Le mafie possono rilanciare il loro ruolo agendo a vari livelli: accaparrarsi il denaro pubblico previsto per le opere in programma, fungere da agenzia di credito ovviamente usuraio per le aziende in crisi e appropriarsene, gestire una sorta di welfare per gli strati marginali ulteriormente impoveriti per effetto della crisi. Tutto questo si spiega con la grande liquidità di cui godono, al cui centro ci sono i traffici internazionali, in primo luogo quello di droghe, e si pone il problema del proibizionismo, e per la capillarità della loro presenza sul territorio. Per fronteggiare questo rischio bisogna controllare rigidamente gli appalti e le forniture, sostenere le aziende e la attività economiche, assicurare un welfare istituzionale all’interno di un progetto complessivo di liberazione dal bisogno. Non so fino a che punto ci sia la volontà politica di farlo. Il grande problema è il rafforzamento della sanità pubblica, eliminando o riducendo drasticamente il business della sanità privata, che è stato un terreno fertile per gli affari delle mafie.

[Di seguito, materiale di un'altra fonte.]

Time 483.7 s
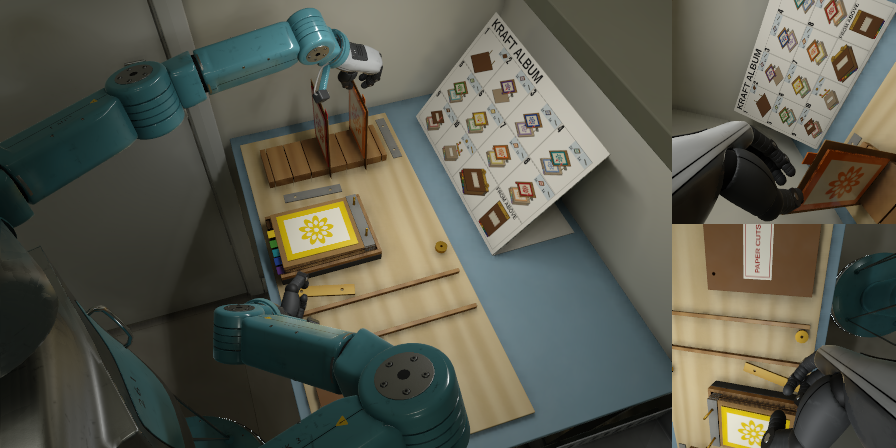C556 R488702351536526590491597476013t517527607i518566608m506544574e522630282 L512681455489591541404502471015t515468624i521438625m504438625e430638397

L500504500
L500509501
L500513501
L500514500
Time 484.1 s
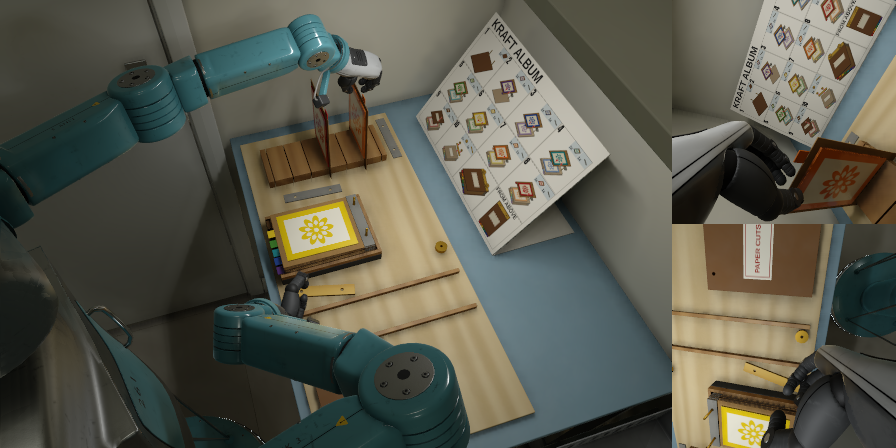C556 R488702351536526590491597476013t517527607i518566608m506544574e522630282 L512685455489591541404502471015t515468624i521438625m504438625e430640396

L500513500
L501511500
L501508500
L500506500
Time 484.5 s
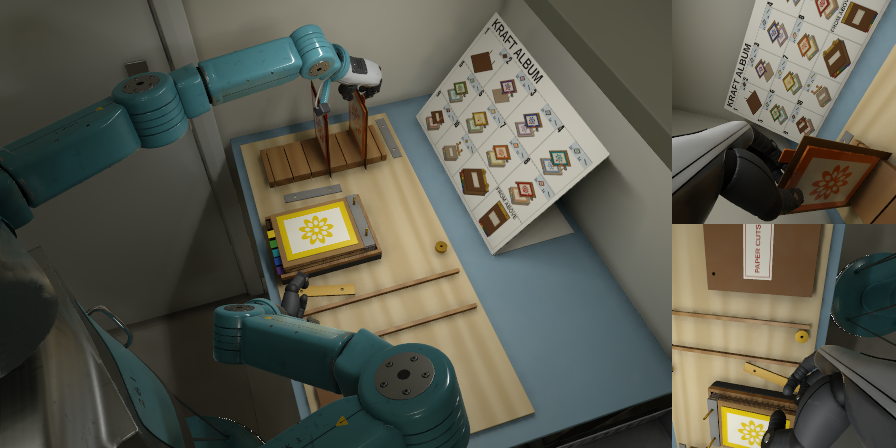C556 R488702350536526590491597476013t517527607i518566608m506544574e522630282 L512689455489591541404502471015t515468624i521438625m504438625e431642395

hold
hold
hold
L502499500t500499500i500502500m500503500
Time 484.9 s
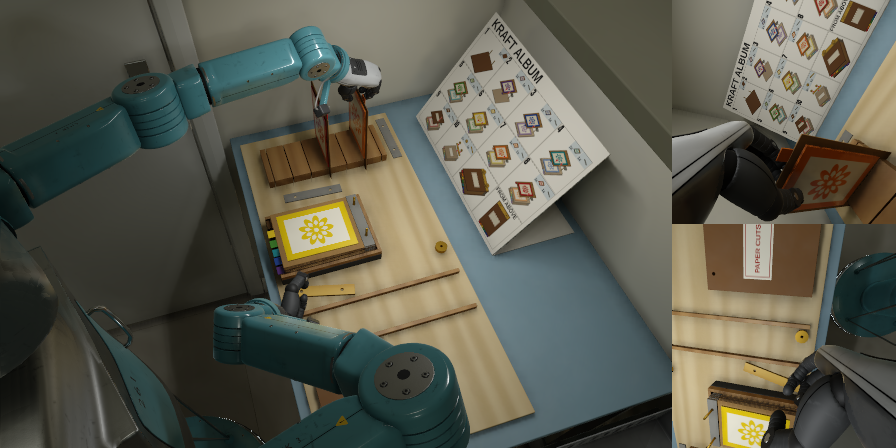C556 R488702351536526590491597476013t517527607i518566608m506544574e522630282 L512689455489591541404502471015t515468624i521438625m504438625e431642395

Si dice che la pandemia può farci cambiare, ma per tanti il ritorno alla «normalità» significa considerarla una parentesi e riprendere la vita di prima. Ma è proprio la «normalità» che produce la pandemia, l’inquinamento, i mutamenti climatici, lo spreco di risorse e lo stravolgimento della natura. E di fronte a questa catastrofe permanente ci sono personaggi al vertice del potere mondiale che incarnano gli «spiriti animali» di un capitalismo criminale.